Jónatan Sark | 09 de mayo de 2011

Comentarios

  1. Manuel Haj-Saleh
    2011-05-10 05:01

    No seré tan osado de decir que Bochco es el Rey, pero sí es uno de ellos (hay varios) dentro de la tele de los 80 y 90. De hecho, estoy casi seguro de que David E. Kelley no habría sido nadie de no ser por Bochco, a quien sustituyó como productor ejecutivo al menos dos veces antes de volar por su cuenta.

    Los dos grandes éxitos de Bochco se apuntalan, a mi entender, en sus repartos: no sólo por la dificultad de llevar adelante a un reparto coral tan grande y heterogéneo, y hacerlo bien, sino también por conseguir que ese reparto tenga una química sostenida a lo largo de tantos años. Y esto lo consiguen, de manera distinta, tanto “Hill Street Blues” como “L.A. Law”. En la primera, ese reparto tenía el punto en común de que eran “gente muy normal”. O, por decirlo de otra manera, protagonistas “casi feos”, gente que se parecía mucho a la que te podías encontrar en los alrededores de una comisaría de barrio. Era la tele de ficción bajando al día a día de la calle. No se podía tener ni un ápice de glamour, pero a la vez no podías espantar a tu audiencia, y este reparto conseguía unir ambas condiciones.

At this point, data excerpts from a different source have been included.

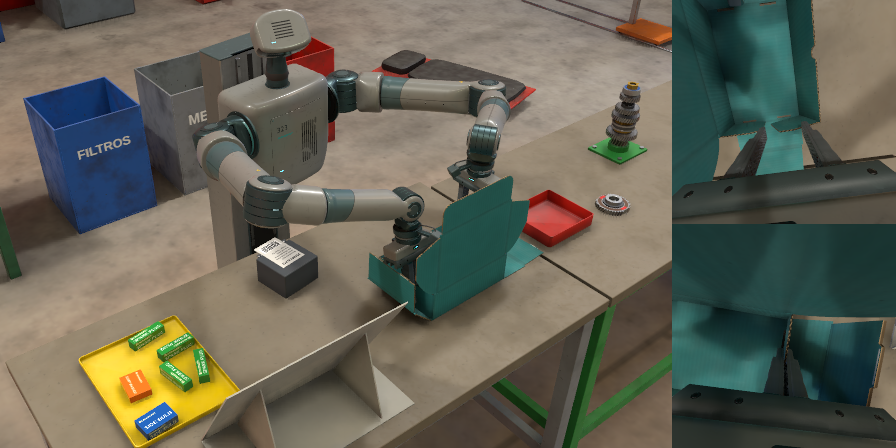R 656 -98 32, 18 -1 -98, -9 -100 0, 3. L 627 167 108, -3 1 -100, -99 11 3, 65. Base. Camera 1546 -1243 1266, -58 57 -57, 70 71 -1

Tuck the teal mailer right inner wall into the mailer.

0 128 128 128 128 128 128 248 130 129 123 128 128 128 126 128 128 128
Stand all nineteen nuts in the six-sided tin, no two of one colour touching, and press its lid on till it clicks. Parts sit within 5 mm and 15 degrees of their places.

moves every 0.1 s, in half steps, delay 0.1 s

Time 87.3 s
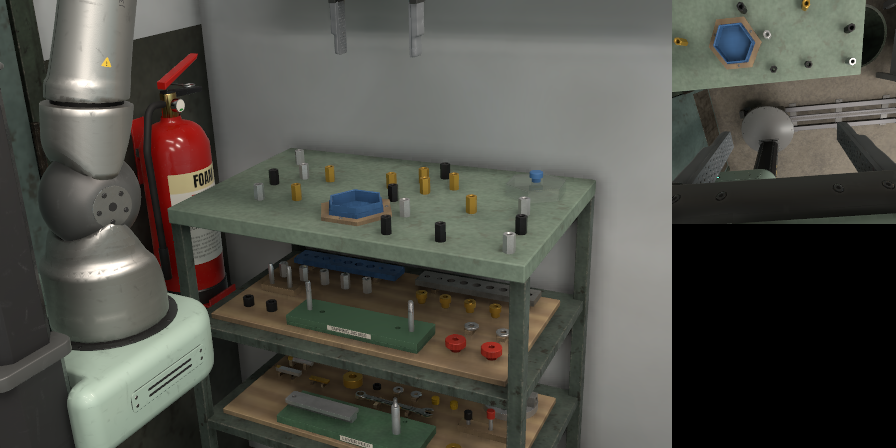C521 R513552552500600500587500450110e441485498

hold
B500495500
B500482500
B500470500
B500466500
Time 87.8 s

    En el caso de la segunda, era todo lo contrario: pasamos a la clase media-alta y al bufete de abogados que cobran una pasta por casos cotidianos. Y lo hacen con un reparto que tiene química desde el principio, incluso cuando introducen (y me da que a regañadientes) a Blair Underwood como la nota racial de la firma. Es que no sobra ninguna pieza ahí, incluso en el montaje de escenas de la sintonía inicial parece que se han llevado toda la vida trabajando juntos. Y, de hecho, cuando meten a John Spencer y Amanda Donohoe en las últimas temporadas, esa química se quiebra (John Spencer era un señor actor, pero aquello fue un error de reparto bestial). Aunque creo que Bochco ya no era productor ejecutivo por entonces.

    Yo diría que cada espectador tenía un favorito dentro de esa pléyade de personajes, pero mis preferidos eran Alan Rachins y Richard Dysart, en ese juego de “poli malo/poli bueno” que se traían como socios de la firma.

    En cuanto a “Murder One”, la primera temporada es sencillamente redonda desde la sintonía del principio hasta la resolución final. Un concepto semi-novedoso (el caso único que ocupaba toda la temporada, como en Twin Peaks, pero aquí mucho más prominente sobre las tramas secundarias), un reparto absolutamente exquisito, con un Stanley Tucci en el que creo que es el mejor papel de su vida y una narrativa bestial, que para mantener durante veinticuatro episodios la tensión sobre si el acusado es inocente o culpable hay que tenerlos muy gordos.

    A Bochco le acusaron muchas veces, creo que con razón, de empeñarse en meter a su mujer a toda costa en los repartos. Y Barbara Bosson era una de esas actrices a las que la cámara sencillamente odiaba, por lo que sus papeles no podían ser de otro carácter (ex-mujer de Furillo, fiscal irritante en Murder One…). Una vez leí que ella, o mejor dicho, la insistencia de Steven por defenderla a toda costa, fue una de las principales razones por las que siempre se peleaba con sus jefes y le acababan echando de la producción. Aunque puede que esto sólo fuesen rumores.

    Magnífico texto, Sark :-)

  2. Jónatan S.
    2011-05-15 00:21

    Es que la coralidad es el punto fundamental de Bochco, junto con una forma de hacer cercanas y accesibles, una familiaridad que se da a los personajes pero que se consigue sin necesidad de sacarles en casa en pantuflas. Van sacando pequeños detalles de su vida cotidiana, la gente tiene familias, hablan de sus hijos o recuerdan sus pequeños problemas. Es un aproximación prácticamente europea a este tipo de historias frente a los héroes de una pieza o desapegados de la sociedad que suelen tener los americanos.

    Sin esa forma de entender la televisión, que bebe también de referentes, mencioné a McBain o Barney Miller pero no a la serie coral cuya huella es más presente, M*A*S*H , que influyó en la coralidad de Bochco del mismo modo que luego ambos influirían en St. Elsewhere o Urgencias.

    Que ahora Bochco no esté en el mejor de los momentos no significa que no sea uno de los creadores más importantes y personales en la historia de la televisión.

    Lo que pasa es que a los de no hay televisión como la de ahora les cuesta recordar estas obviedades.